Xanthan gum solution is very stable to acid and base, its viscosity is not affected between pH 5-10, and there is a slight change in viscosity when pH is less than 4 and greater than 11. In the range of PH3-11, the difference between the maximum and minimum viscosity is less than 10%. Xanthan gum is soluble in a variety of acid solutions, such as 5% sulfuric acid, 5% nitric acid, 5% acetic acid, 10% hydrochloric acid and 25% phosphoric acid, and these xanthan gum solutions are quite stable at room temperature, and the properties will not change for several months. Xanthan gum is also soluble in sodium hydroxide solution and has thickening properties. The resulting solution is very stable at room temperature. Xanthan gum can be degraded by strong oxidants such as perchloric acid and persulfuric acid, and the degradation accelerates with increasing temperature.

Stability to salt

Xanthan gum solution can be mixed with many salt solutions (potassium, sodium, calcium, magnesium, etc.) without affecting its viscosity. Under higher salt concentration conditions, even in saturated salt solutions, it retains its solubility without precipitation and flocculation, and its viscosity is hardly affected.

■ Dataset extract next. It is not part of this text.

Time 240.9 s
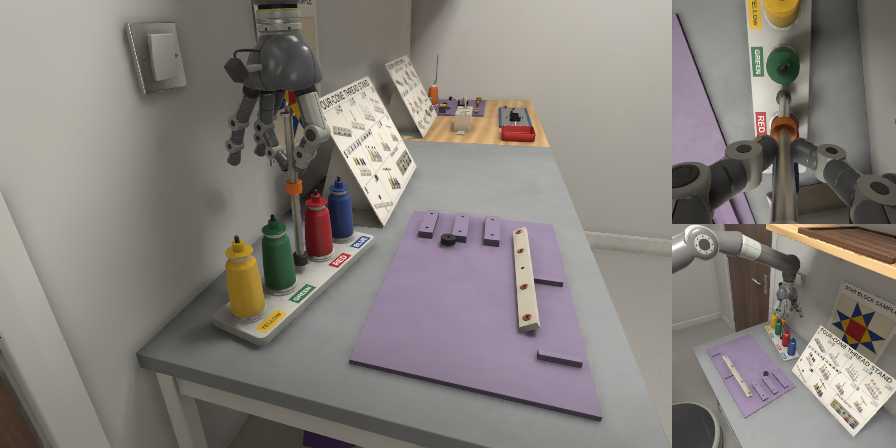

Stability to enzymatic hydrolysis

The stable double helix structure of xanthan gum makes it highly resistant to oxidation and enzymolysis, and many enzymes such as protease, amylase, cellulase and hemicellulase cannot degrade xanthan gum.

In food, xanthan gum is added to many foods as a stabilizer, emulsifier, suspending agent, thickening agent and processing aid. Xanthan gum can control the rheology, structure, flavor and appearance of products, and its pseudoplasticity can ensure a good taste. Therefore, it is widely used in salad dressings, breads, dairy products, frozen foods, beverages, condiments, brewing, candies, pastries, soups and canned foods.

Tips and Tricks

• Xanthan gum is shear-thin: liquids are sticky when stationary, but become more fluid when agitated or sprayed.
• Higher resting viscosity provides excellent viscosity, such as in solid shaping.
• Stabilizing lotion.
• Adding xanthan gum prevents moisture from leaching out of the puree
• Used to keep particles suspended (e.g. herbs, spices, etc.)
• Xanthan gum reduces starch aging in bread and baked products.
• In ice cream, xanthogenic acid (~ 0.2%) prevents the formation of ice crystals during thawing.
• Xanthan gum helps stabilize cream and mousse.
• Xanthan gum added to gluten-free products prevents the product from breaking and sticking to the product. For best results, use with guar gum in a 2:1 ratio (x: g).

Piña colada espuma

Ingredients: 600g pineapple juice, 350g coconut milk, 50g brown rum, 1g xanthan gum (0.1%) or 10g gelatin (1.0%)

Heat a little pineapple juice and dissolve the gelatin. Add the remaining liquid. If using xanthan gum, it can be added directly to the liquid using a blender or immersion blender. Strain the liquid, transfer to a cream gun and fill with nitrous oxide. Store in the refrigerator for a few hours before use to cool and stabilize.